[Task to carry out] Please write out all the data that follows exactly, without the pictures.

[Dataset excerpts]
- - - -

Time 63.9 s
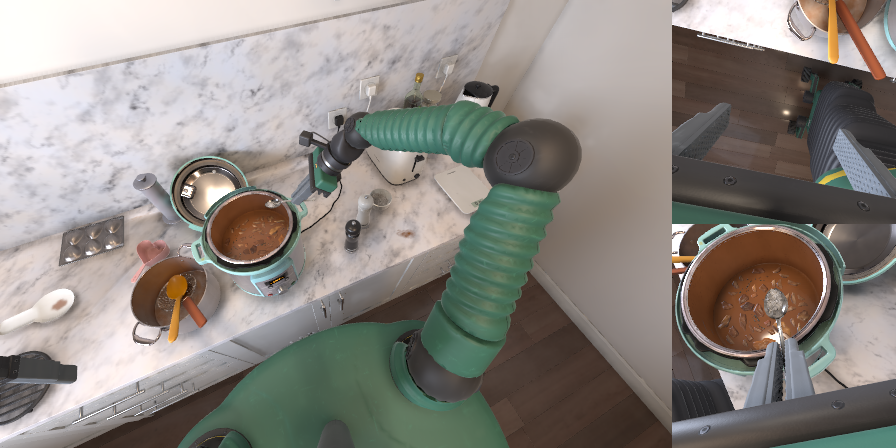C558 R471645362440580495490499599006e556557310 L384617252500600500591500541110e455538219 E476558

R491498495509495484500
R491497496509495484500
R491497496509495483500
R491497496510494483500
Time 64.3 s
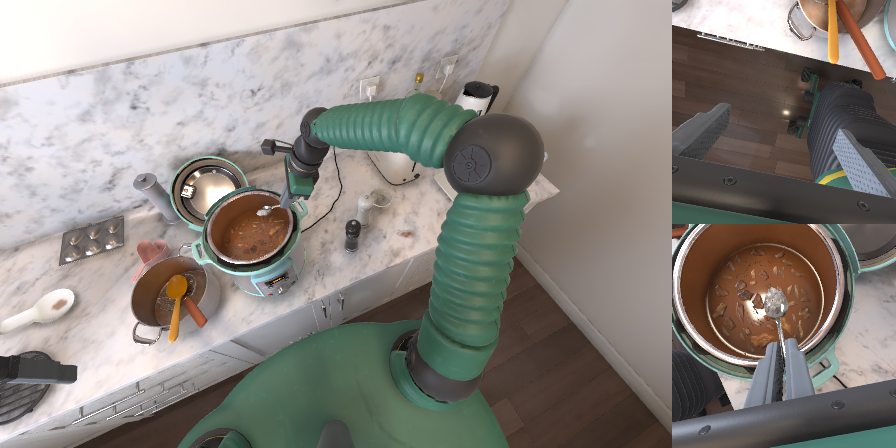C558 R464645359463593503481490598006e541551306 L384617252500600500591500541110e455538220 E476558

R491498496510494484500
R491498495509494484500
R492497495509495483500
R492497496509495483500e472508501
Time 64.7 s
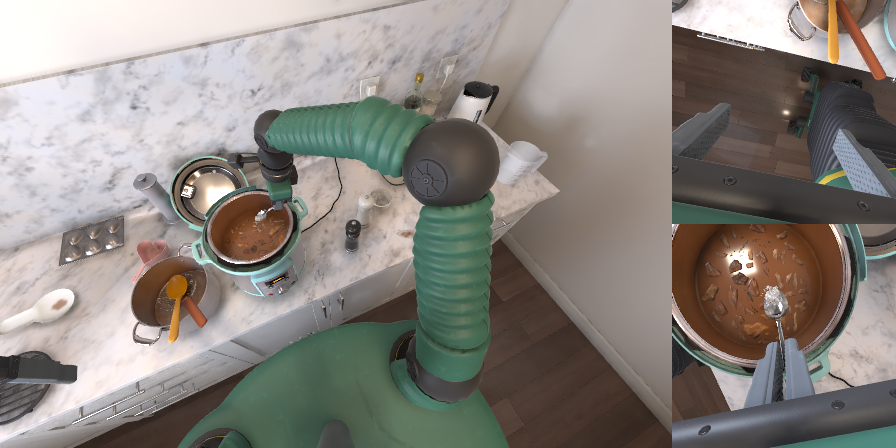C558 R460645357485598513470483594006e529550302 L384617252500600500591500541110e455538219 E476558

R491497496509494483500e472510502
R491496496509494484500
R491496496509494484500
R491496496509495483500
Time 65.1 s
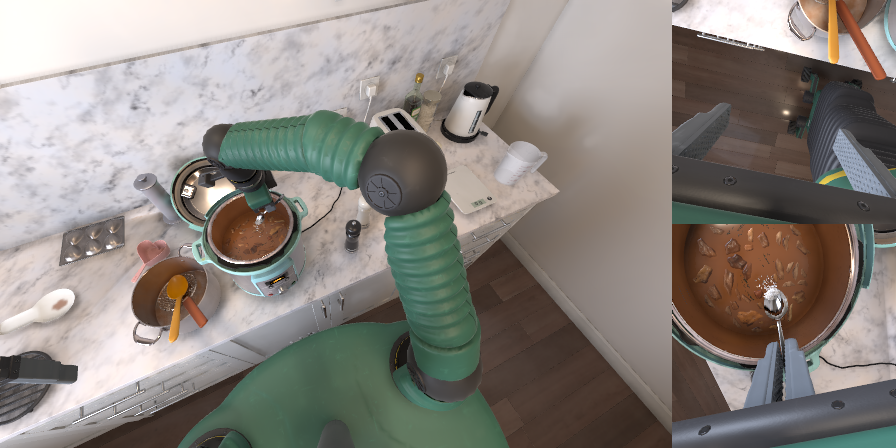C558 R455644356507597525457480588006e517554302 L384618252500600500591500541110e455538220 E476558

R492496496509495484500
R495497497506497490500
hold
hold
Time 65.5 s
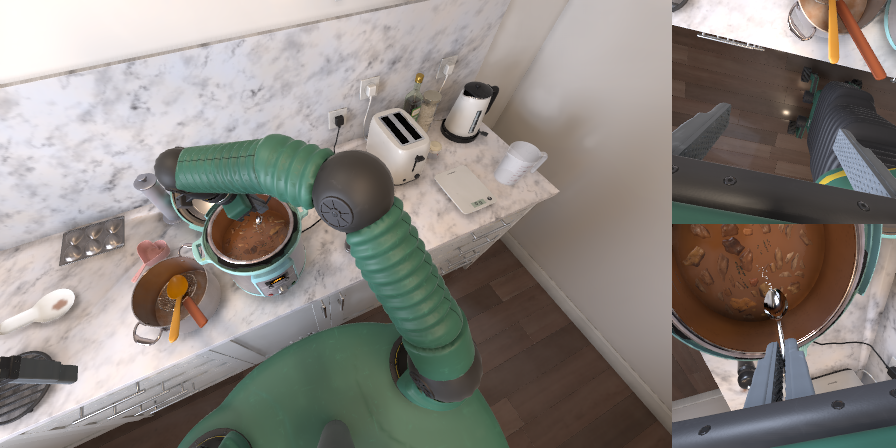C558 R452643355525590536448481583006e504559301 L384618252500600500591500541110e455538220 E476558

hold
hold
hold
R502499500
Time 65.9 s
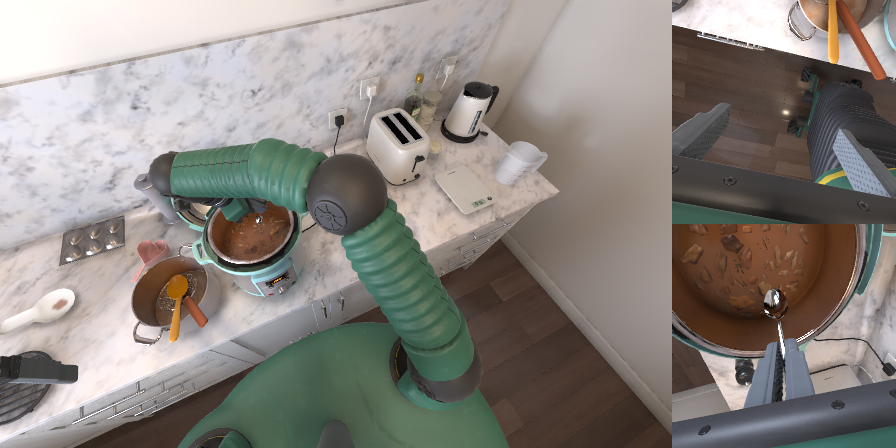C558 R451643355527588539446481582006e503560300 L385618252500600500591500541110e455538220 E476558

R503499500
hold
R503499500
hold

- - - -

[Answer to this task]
Time 63.9 s
C558 R471645362440580495490499599006e556557310 L384617252500600500591500541110e455538219 E476558

R491498495509495484500
R491497496509495484500
R491497496509495483500
R491497496510494483500
Time 64.3 s
C558 R464645359463593503481490598006e541551306 L384617252500600500591500541110e455538220 E476558

R491498496510494484500
R491498495509494484500
R492497495509495483500
R492497496509495483500e472508501
Time 64.7 s
C558 R460645357485598513470483594006e529550302 L384617252500600500591500541110e455538219 E476558

R491497496509494483500e472510502
R491496496509494484500
R491496496509494484500
R491496496509495483500
Time 65.1 s
C558 R455644356507597525457480588006e517554302 L384618252500600500591500541110e455538220 E476558

R492496496509495484500
R495497497506497490500
hold
hold
Time 65.5 s
C558 R452643355525590536448481583006e504559301 L384618252500600500591500541110e455538220 E476558

hold
hold
hold
R502499500
Time 65.9 s
C558 R451643355527588539446481582006e503560300 L385618252500600500591500541110e455538220 E476558

R503499500
hold
R503499500
hold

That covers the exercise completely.